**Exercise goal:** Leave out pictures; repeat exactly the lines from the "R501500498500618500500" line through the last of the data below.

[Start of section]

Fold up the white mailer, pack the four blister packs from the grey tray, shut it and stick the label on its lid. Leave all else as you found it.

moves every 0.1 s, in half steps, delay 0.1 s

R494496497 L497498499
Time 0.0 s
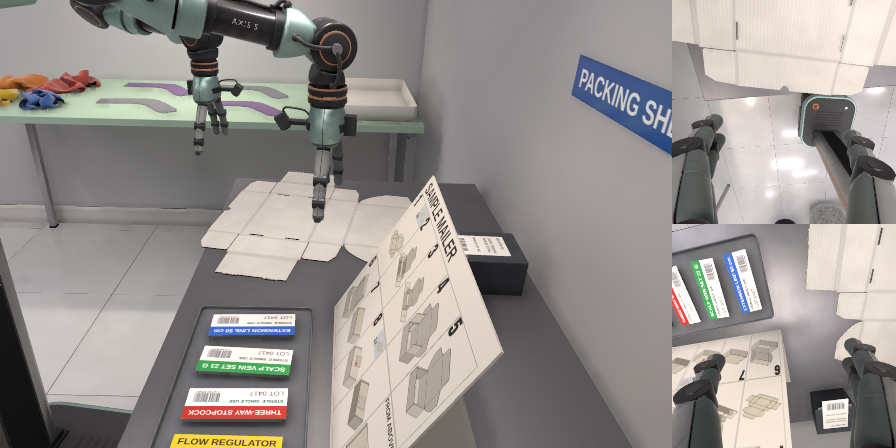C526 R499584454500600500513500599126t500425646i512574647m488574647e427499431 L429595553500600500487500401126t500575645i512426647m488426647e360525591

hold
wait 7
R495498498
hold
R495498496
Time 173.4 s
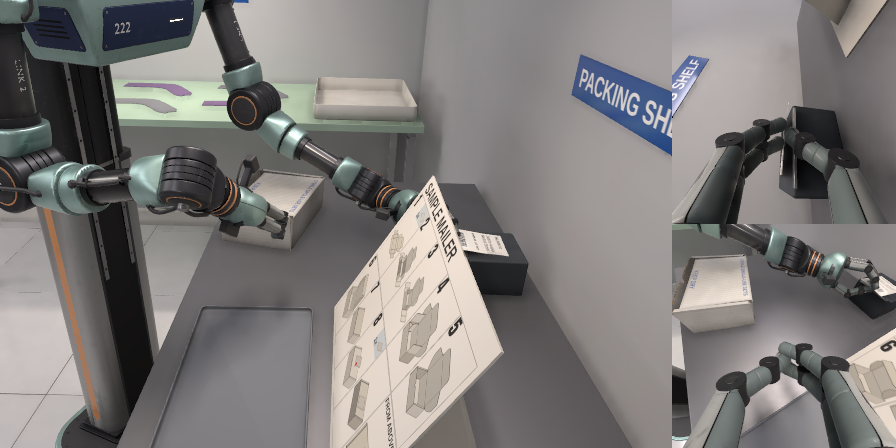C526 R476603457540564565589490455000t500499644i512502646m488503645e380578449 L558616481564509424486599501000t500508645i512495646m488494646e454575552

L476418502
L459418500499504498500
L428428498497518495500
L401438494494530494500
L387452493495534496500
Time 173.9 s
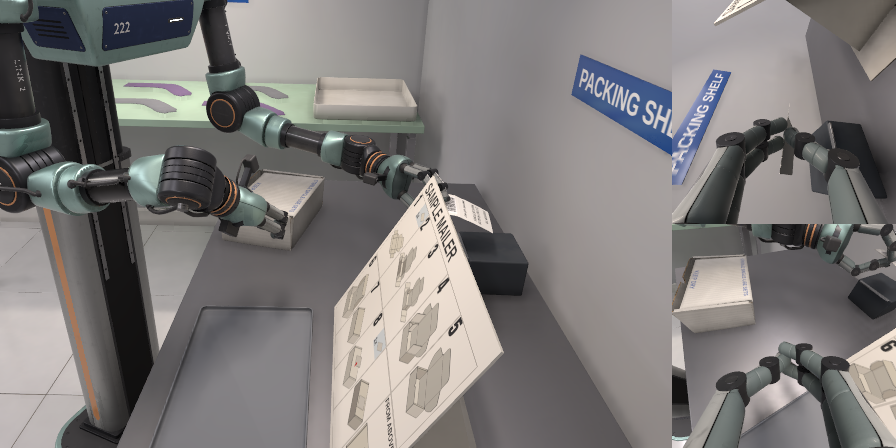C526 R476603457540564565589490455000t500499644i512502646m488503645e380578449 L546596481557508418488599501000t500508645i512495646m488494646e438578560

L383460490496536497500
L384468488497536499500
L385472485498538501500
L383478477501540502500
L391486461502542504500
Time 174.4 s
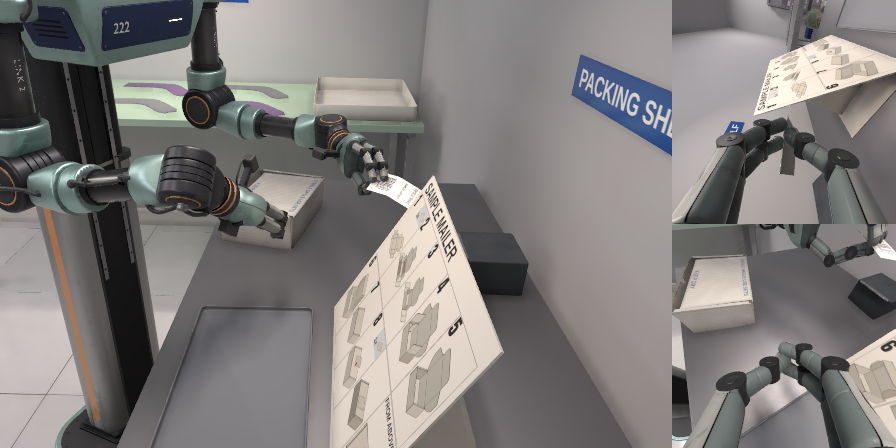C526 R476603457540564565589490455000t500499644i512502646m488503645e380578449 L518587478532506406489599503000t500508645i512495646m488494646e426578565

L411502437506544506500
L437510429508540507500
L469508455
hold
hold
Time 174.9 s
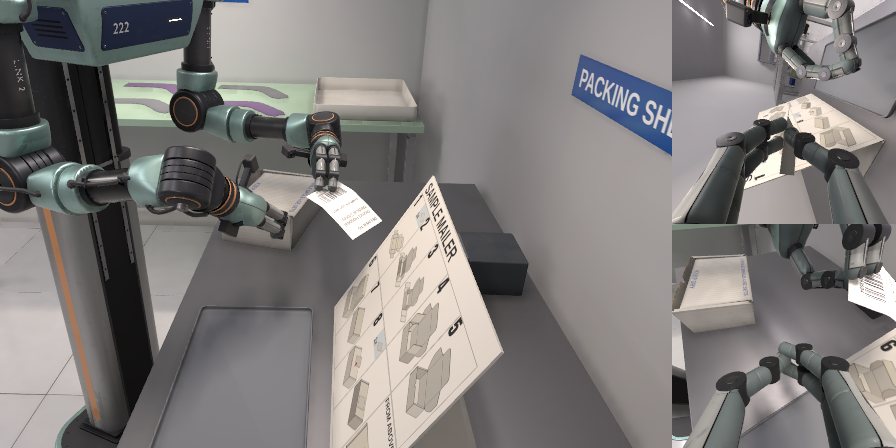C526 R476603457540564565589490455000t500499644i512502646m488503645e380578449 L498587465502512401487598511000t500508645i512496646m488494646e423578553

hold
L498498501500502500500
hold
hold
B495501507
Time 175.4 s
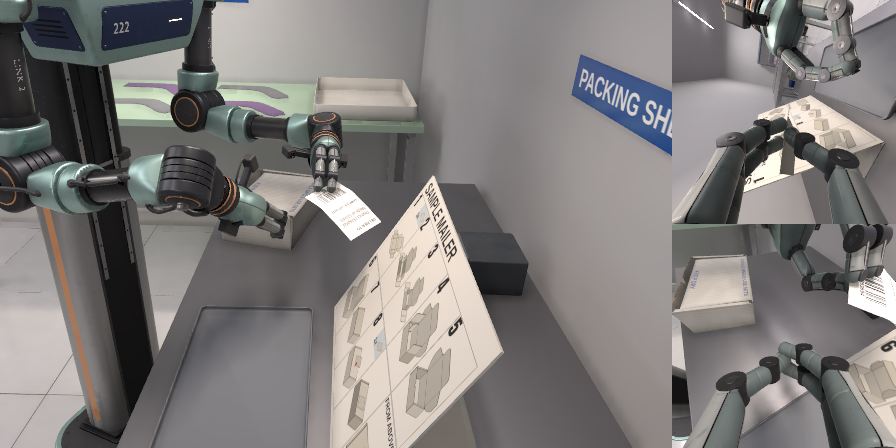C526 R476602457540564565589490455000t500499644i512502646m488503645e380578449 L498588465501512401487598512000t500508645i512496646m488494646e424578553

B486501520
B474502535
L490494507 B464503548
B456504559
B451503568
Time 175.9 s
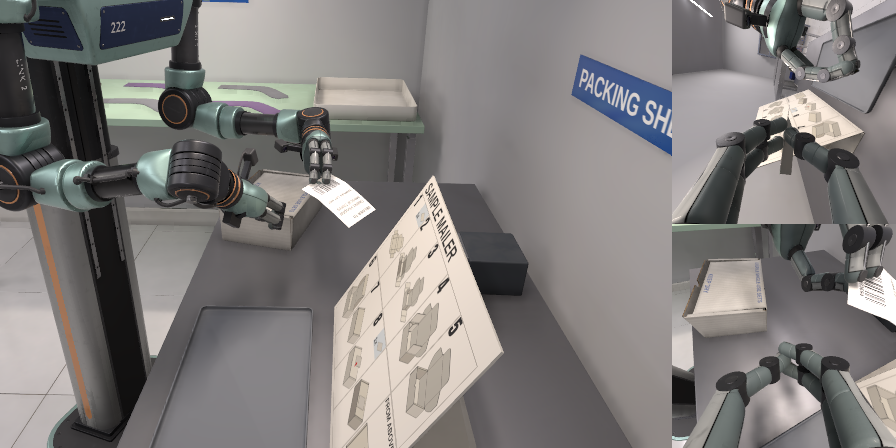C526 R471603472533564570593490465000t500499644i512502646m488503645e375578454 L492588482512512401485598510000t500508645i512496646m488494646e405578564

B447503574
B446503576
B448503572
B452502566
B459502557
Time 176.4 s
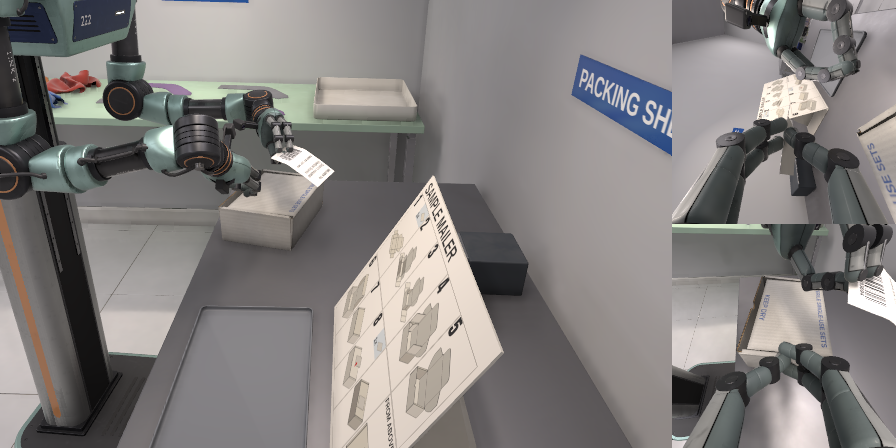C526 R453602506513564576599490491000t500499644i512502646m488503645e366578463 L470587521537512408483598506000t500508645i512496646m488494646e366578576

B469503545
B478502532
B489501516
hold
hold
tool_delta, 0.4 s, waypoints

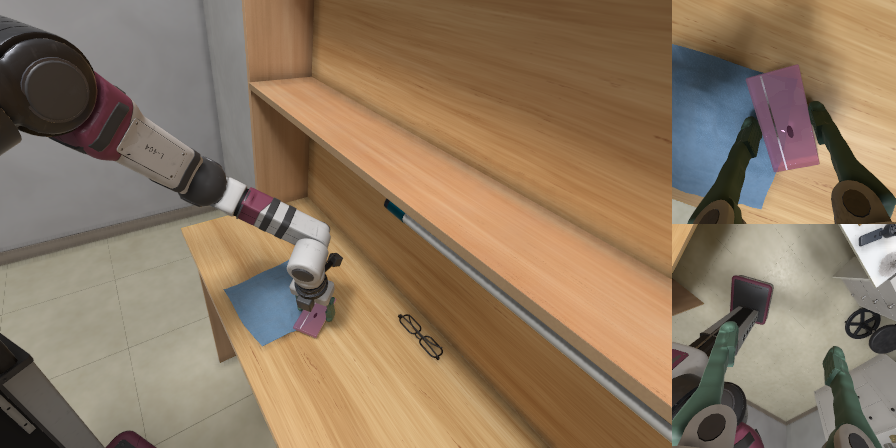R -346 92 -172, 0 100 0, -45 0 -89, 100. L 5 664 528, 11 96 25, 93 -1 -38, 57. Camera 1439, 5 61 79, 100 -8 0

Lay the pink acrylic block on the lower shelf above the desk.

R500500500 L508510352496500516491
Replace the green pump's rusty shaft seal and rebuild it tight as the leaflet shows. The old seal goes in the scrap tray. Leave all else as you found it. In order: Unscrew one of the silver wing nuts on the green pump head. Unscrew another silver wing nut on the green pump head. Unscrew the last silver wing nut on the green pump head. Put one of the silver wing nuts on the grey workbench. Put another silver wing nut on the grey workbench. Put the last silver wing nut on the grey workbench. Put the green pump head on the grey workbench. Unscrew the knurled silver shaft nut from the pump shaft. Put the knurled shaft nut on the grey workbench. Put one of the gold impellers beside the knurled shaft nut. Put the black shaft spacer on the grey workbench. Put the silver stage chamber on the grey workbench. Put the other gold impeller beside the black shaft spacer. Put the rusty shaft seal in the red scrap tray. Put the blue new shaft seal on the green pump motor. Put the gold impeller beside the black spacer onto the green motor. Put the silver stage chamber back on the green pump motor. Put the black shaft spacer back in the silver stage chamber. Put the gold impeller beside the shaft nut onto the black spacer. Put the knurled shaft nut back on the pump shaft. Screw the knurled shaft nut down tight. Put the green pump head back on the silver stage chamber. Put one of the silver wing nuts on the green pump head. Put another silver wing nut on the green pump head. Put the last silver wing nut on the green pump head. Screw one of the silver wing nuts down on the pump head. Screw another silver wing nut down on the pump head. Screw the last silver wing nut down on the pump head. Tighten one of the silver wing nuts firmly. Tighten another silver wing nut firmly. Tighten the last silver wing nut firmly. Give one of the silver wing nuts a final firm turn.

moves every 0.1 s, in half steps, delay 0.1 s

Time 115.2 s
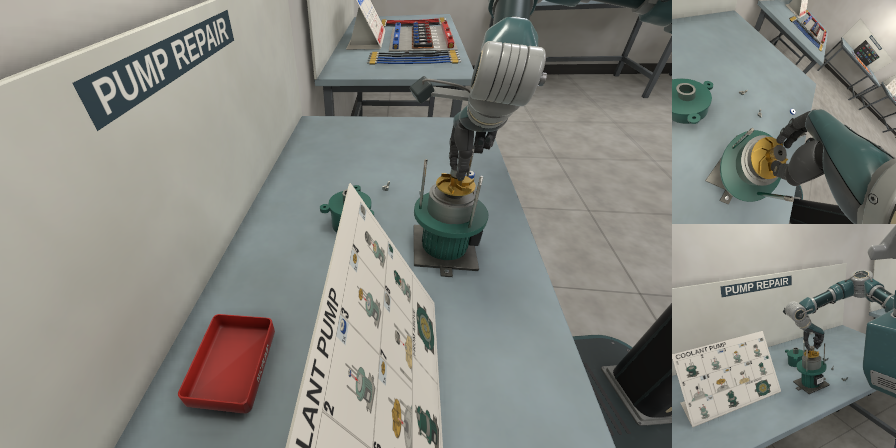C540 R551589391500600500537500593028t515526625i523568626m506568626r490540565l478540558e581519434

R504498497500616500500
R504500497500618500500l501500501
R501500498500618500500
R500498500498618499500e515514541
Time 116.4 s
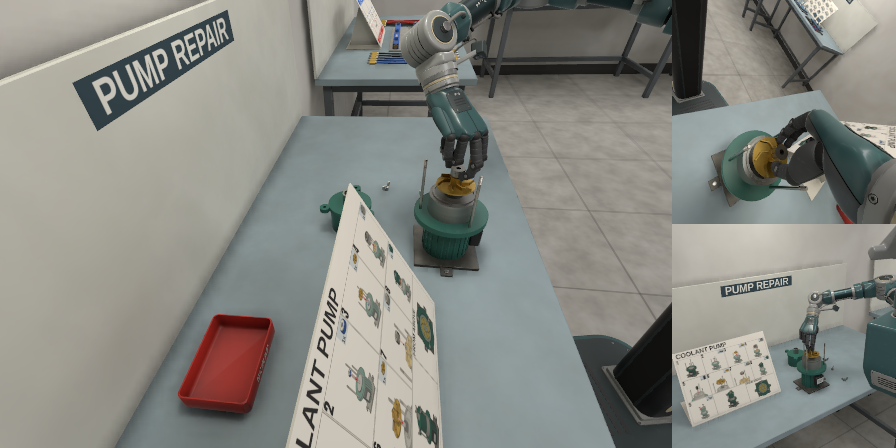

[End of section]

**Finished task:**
R501500498500618500500
R500498500498618499500e515514541
Time 116.4 s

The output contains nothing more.